Poco después recordé lo mucho que me había gustado en su día The Last Story, la última obra memorable de Hironobu Sakaguchi, director de los cinco primeros Final Fantasy y que también se vio involucrado en Chrono Trigger y Xenogears. The Last Story apareció para Wii allá por 2011, lo que, comparado con los larguísimos 73 años que nos separan de El Tercer Hombre, parece apenas un suspiro. Pero, como todo aficionado al videojuego sabrá, no es precisamente fácil de encontrar. Ni en Fnac, ni en Game, ni en Amazon —salvo que nos vayamos a una extraña copia en francés que costaría más de 120 euros—. El formato digital quedaba totalmente descartado, pues la Wii Shop lleva ya un par de años fuera de servicio, así que acudiendo como último recurso a Wallapop, nos encontramos con que allí las copias, en función del estado de conservación de las mismas, oscilan entre los 75 y los 200 euros, un importe mayor que el de cualquier juego recién estrenado para Nintendo Switch. Y este no sería el último inconveniente, pues aún en el caso de ceder a los precios para hacerme con una copia, mi Wii no funciona exactamente como debería, su lector da problemas y, ante la imposibilidad de reproducir el disco de juego en cualquier otra consola habida o por haber, tendría que reparar esta o, directamente, comprar otra. Por supuesto, también en el mercado de segunda mano. Al final no quedaba otra que recurrir al homónimo de la innoble profesión ejercida por Henry Morgan o Mary Read, de la cual no podemos hacer apología en esta web para evitar futuros problemas legales con Nintendo, para poder volver a jugar este estupendo jrpg. Y otro tanto de lo mismo ocurrirá muy pronto con títulos tan queridos y reputados como, por ejemplo, Xenoblade Chronicles X, la saga Etrian Odyssey al completo o Shin Megami Tensei IV: Apocalypse.
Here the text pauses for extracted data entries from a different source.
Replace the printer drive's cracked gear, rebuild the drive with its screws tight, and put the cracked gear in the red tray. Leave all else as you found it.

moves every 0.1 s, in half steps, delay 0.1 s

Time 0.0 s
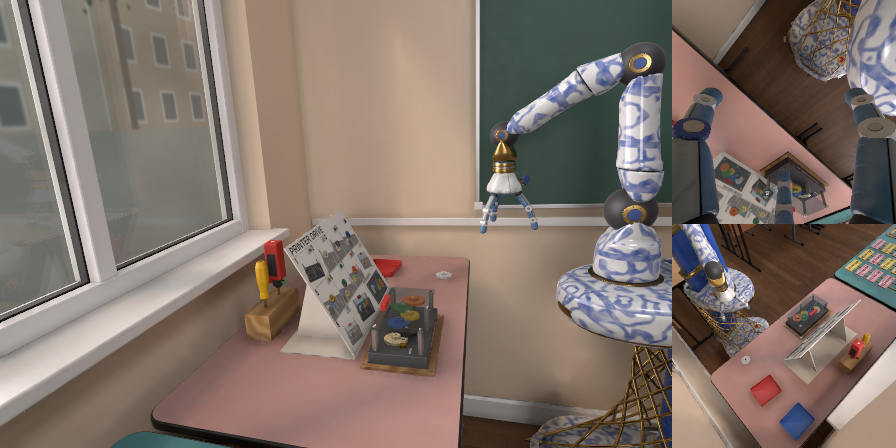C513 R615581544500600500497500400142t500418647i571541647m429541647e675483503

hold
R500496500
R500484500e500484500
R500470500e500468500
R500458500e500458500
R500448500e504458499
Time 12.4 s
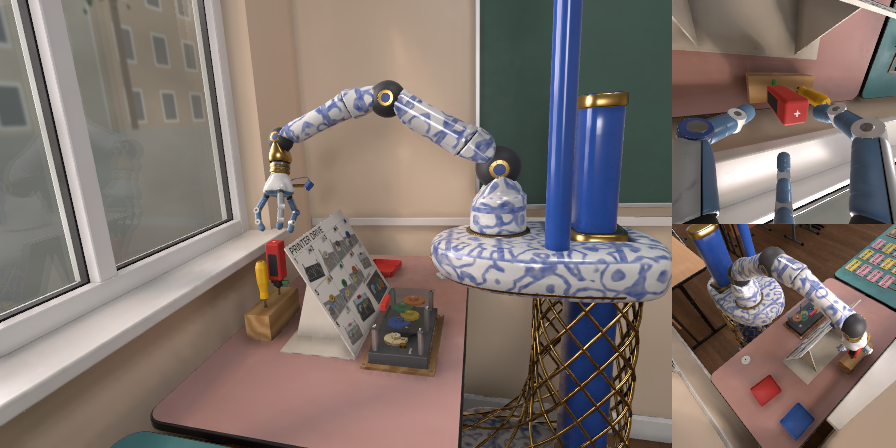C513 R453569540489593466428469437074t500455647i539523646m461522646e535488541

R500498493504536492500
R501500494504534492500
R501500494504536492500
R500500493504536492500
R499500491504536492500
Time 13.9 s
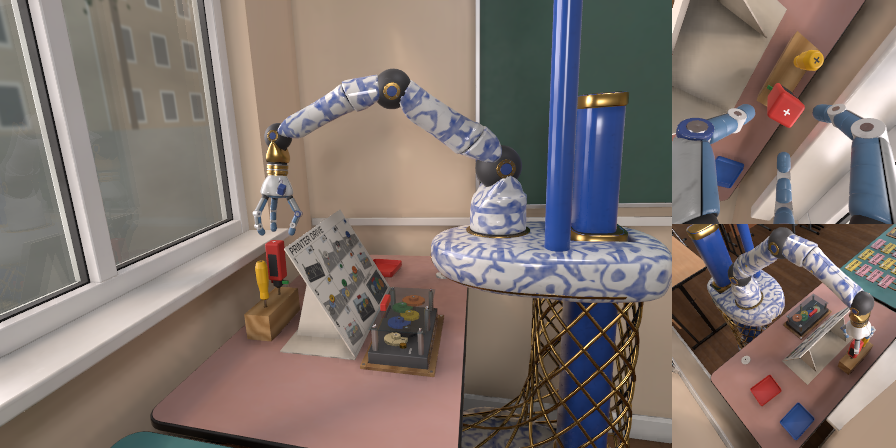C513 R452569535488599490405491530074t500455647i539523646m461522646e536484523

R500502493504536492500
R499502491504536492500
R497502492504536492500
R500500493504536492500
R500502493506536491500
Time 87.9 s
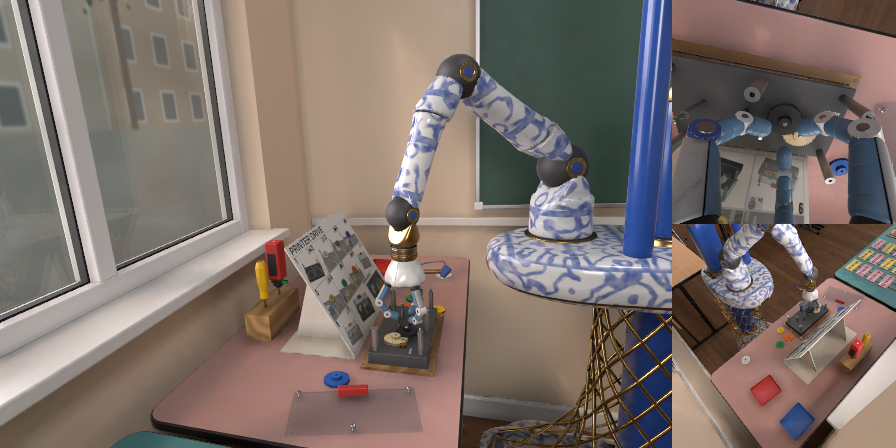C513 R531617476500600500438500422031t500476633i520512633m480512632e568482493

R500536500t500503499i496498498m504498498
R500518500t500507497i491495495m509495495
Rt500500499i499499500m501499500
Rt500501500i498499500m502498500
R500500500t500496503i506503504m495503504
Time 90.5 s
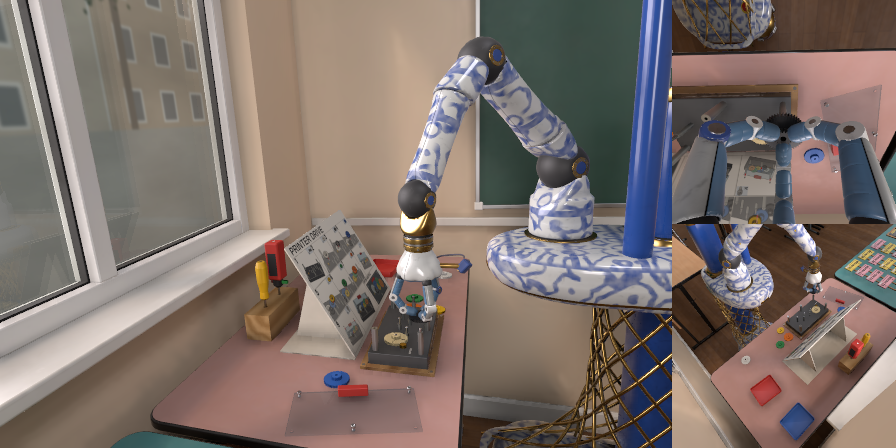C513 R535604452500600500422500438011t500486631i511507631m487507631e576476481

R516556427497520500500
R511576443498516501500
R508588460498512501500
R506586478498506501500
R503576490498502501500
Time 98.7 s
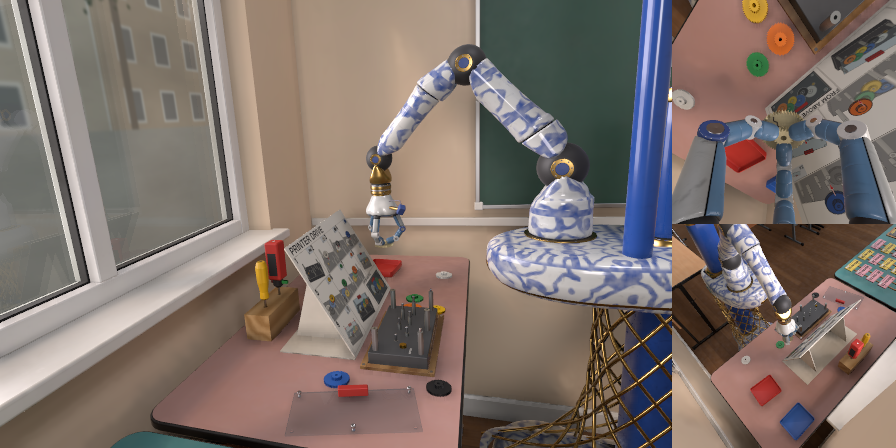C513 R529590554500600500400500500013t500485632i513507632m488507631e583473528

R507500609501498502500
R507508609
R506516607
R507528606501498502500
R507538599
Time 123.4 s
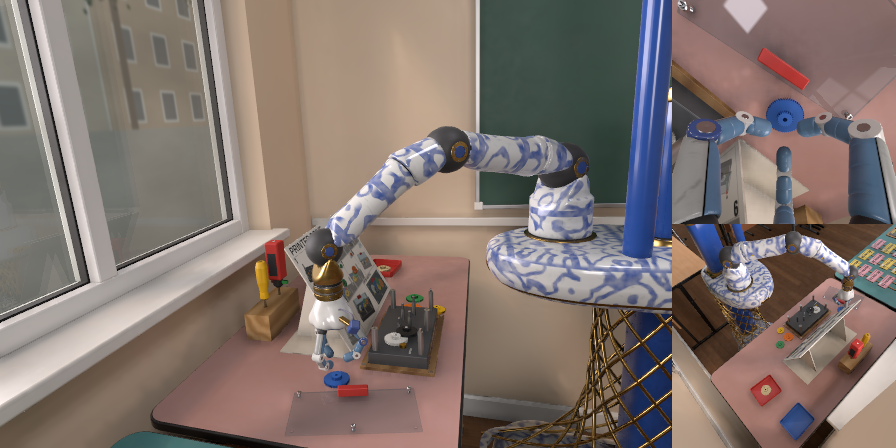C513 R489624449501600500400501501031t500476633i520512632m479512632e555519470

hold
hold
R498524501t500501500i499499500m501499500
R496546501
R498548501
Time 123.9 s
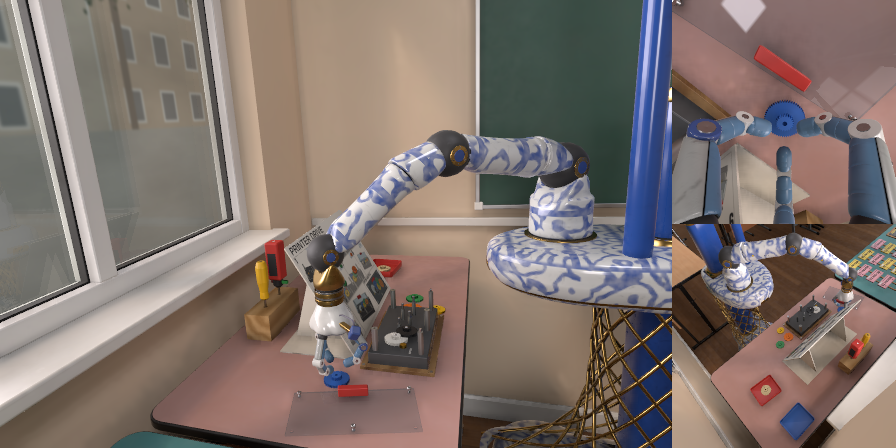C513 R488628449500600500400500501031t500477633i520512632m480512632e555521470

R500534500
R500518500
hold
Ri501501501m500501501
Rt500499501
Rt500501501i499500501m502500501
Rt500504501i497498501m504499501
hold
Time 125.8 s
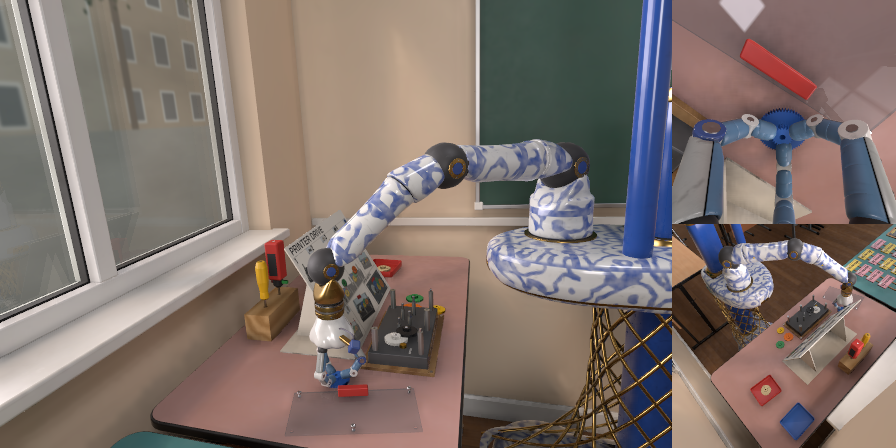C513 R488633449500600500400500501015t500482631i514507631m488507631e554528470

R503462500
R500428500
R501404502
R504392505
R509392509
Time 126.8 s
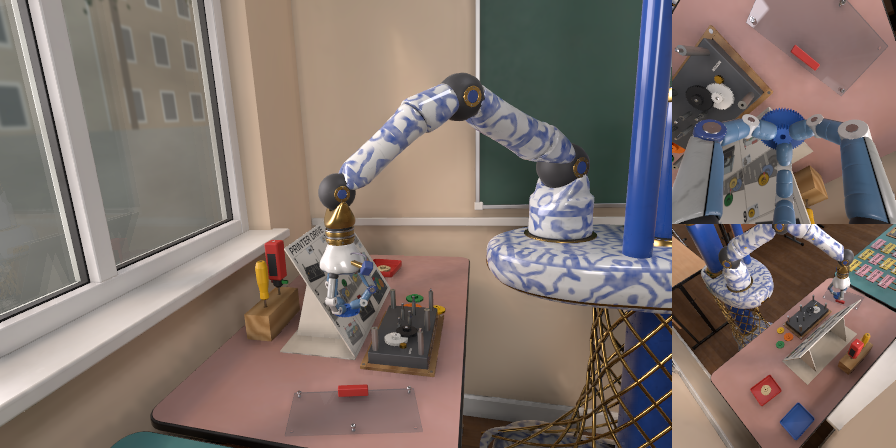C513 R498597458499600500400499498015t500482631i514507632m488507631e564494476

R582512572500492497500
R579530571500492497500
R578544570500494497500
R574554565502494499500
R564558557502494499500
A fecha de estreno de este artículo nos despertábamos con la noticia de que Nintendo planea cerrar la tienda online de Wii U y 3DS el próximo 2023, pese a que el proceso comenzará antes. Igualmente, no hace tanto los medios del sector se hicieron eco de la iniciativa similar de Sony para hacer lo mismo con la de Playstation 3 y PS Vita. Para entonces, todo aquel poseedor de la consola tendrá que recurrir al mercado de segunda mano si quiere hacerse de forma legal con un videojuego exclusivo de la misma, siempre y cuando quiera entrar en los más que previsibles juegos de especulación y sobreprecios que se darán en plataformas de compraventa —no hay más que ver cuánto piden hoy en día por una copia de Skies of Arcadia Legends para Gamecube— o esperar a que, misericordiosamente, sean porteados o remasterizados para la consola actual en la que la compañía esté invirtiendo esfuerzos económicos.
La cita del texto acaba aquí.